A la fin du livre, vous faites une « proposition de mise en scène d’une pièce de théâtre », il s’agit précisément d’une pièce de votre création, intitulée Méza Aminata, roi des Kongo, pouvez-vous nous en parler, surtout que le héros semble être un double de l’auteur ?
Effectivement « Méza Aminata, roi des kongo » est une pièce que j’ai écrite en 1995 lorsque j’étais étudiant à Toulouse. Dans cette pièce j’essaie de mettre en relief les dérives d’un roi imbu de sa personnalité dans l’exercice du pouvoir. Dans ce genre de situation les conséquences sont souvent dramatiques, c’est le cas de ce royaume dont l’histoire se termine dans une révolte et un bain de sang. C’est ce qui arrive dans un pays lorsque les citoyens sont privés des libertés et que tous les pouvoirs sont concentrés entre les mains d’un seul homme. Il n’y a plus que le théâtre pour rétablir les choses. C’est très possible que le héros de cette pièce soit le double de l’auteur. Et pourtant chaque jour il essaie de lutter contre sa subjectivité pour créer avec d’autres une société de partage.

Cette proposition de mise en scène ne risque-t-elle pas d’être inopérante si les personnes susceptibles de s’intéresser à cette pièce et de la mettre en scène n’ont pas accès au texte ? Comment se procurer cette pièce ?
Le texte n’a jamais été publié. C’est encore un manuscrit qui dort dans mes cartons (archives). Sa publication ne saurait tarder.

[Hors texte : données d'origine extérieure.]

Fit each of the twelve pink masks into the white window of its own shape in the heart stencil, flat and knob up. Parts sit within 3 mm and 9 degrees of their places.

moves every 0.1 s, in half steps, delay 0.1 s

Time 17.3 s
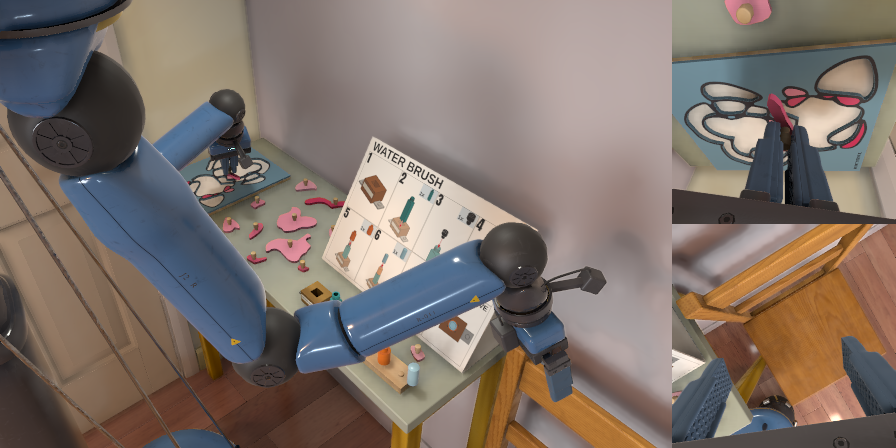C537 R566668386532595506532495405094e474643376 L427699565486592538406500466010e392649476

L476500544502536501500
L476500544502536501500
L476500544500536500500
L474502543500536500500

N’aurait-il pas été judicieux de faire également une place dans votre livre à ce qu’on pourrait appeler le théâtre populaire ? Je pense aux sketches télévisés très prisés par le public des deux Congos, avec des personnages devenus célèbres comme ‘‘sans souci’’, ‘‘pantalon zoba’’ et j’en oublie... Aujourd’hui des créations ivoiriennes font fureur sur le marché...
Vous avez raison j’aurais dû. C’est pour cela qu’en revisitant ce texte et avec un peu de recul le titre le plus parlant aurait été « histoire inachevée » ou simplement « histoire incomplète…. Mais comme dit un dicton populaire « une œuvre d’art n’est jamais terminée », celle-ci ouvre un débat. Au début de mon ouvrage j’ai pris soin d’avertir le lecteur que je voulais raconter l’histoire du théâtre congolais d’expression française. Cet avertissement me protège pour que le lecteur ne me reproche pas d’avoir exclu délibérément des formes très variées de théâtre qui existent dans notre pays. Le théâtre populaire remplit sûrement une fonction sociale. Mais je crains qu’il ne devienne une sorte « d’opium du peuple » (Karl Marx), qu’il endorme la conscience du peuple, qu’il empêche les citoyens de réfléchir à leurs conditions sociales. J’ai voulu parler d’un théâtre d’action qui libère les citoyens. Un théâtre d’avant-garde qui accompagne les femmes et les hommes pour tenter de trouver des solutions à leurs problèmes. Un théâtre qui interpelle les pouvoirs publics. Enfin un théâtre qui permet à chaque citoyen de prendre la parole sur la place publique sans être inquiété, à l’image d’Aimé Césaire dans « Cahier d’un retour au pays natal », de Jacques Roumain dans « Gouverneurs de la rosée » ou de Cheikh Hamidou Kane dans « l’Aventure ambiguë ». Et ça c’est un vrai coup de théâtre.

Un dernier mot ?
J’invite ceux qui ont un peu de temps à découvrir ce coup de théâtre.

2 commentaires:

Anonyme a dit…

BONJOUR, JE NE TROUVE PAS DE MAIL OU VOUS JOINDRE C EST POUR UNE TABLE RONDE SUR LA LITTERATURE CONGOLAISE SI VOUS POUVIEZ JOINDRE GASTON MBEMBA NDOUMBA, C'EST LUI QUI M'A PARLE DE VOUS

Liss a dit…

Bonjour Cynthia,

merci pour l'info, je vais donc contacter Mbemba-Ndoumba pour en savoir plus.